La carte montre la fréquence des recherches dans Google du mot « carac » en Suisse depuis 2004, avec des variations marquées entre les régions. On observe une concentration élevée des recherches dans les cantons romands, en particulier à Lausanne, Neuchâtel et Fribourg, qui apparaissent en rose plus sombre, indiquant une forte popularité du terme dans ces zones. Cette répartition suggère que le « carac », une pâtisserie typique de la Suisse romande, est particulièrement bien ancrée dans la culture romande, tandis que les régions alémaniques et italiennes montrent des niveaux de recherche plus faibles, voire inexistants.
Qu’en disent les linguistes?
Malgré sa fréquence dans les conversations de tous les jours – compte tenu de l’importance de la pâtisserie au sein de la société romande – le mot carac est passé en dessous des radars des lexicographes (c’est le nom qu’on donne aux auteurs des dictionnaires). Il ne figure dans un aucun dictionnaire de grande consultation récent, que ce soit le Robert ou le Larousse (ces derniers consignent pourtant de nombreux mots du français de Suisse romande), ni même dans le dictionnaire suisse romand (!). Seul le Wiktionnaire consacre une entrée à ce mot.
Le fichier de français régional du Centre de dialectologie de l’université de Neuchâtel est une archive qui comporte environ 120 000 fiches, sur lesquelles sont répertoriés des mots et des expressions employées en Suisse mais qui n’appartiennent pas au français de référence (c’est-à-dire aux mots qui font l’objet d’entrées dans marque régionale dans les dictionnaires comme le Robert et le Larousse). Le fichier, qui a notamment servi de base à la création du Dictionnaire suisse romand rédigé par André Thibault, ne comporte aucune attestation du terme carac.
Cela s’explique en raison du caractère régionalement sous-spécifié du terme carac: aucun spécialiste n’a jamais pensé – ou remarqué – qu’il s’agissait d’un mot typiquement romand.

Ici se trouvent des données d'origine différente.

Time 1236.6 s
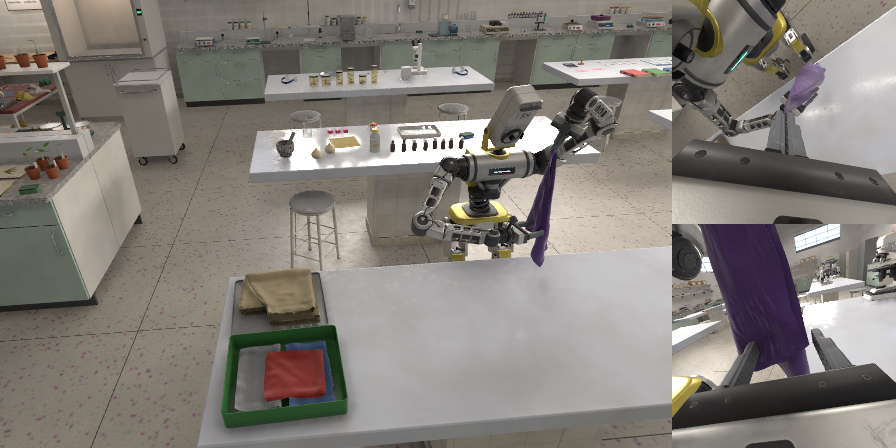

En dialectologie, on dirait que le régionalisme constitue un statalisme. Ce terme, proposé par un chercheur belge, s’emploie pour parler de phénomènes linguistiques (mots, expressions ou prononciations) dont l’aire d’extension coïncide avec les frontières politiques d’une région.
Quant à l’étymologie du mot, puisqu’on ne dispose d’aucune source historique sûre, on ne peut se contenter que d’hypothèses. Aussi, il est fort probable, comme le propose le Patrimoine culinaire suisse, que le carac tire son nom du mot ‘caraque,’ qui désigne, dès la fin du XVIIIe s., un cacao de qualité supérieure, produit dans la capitale du Venezuela, Caracas.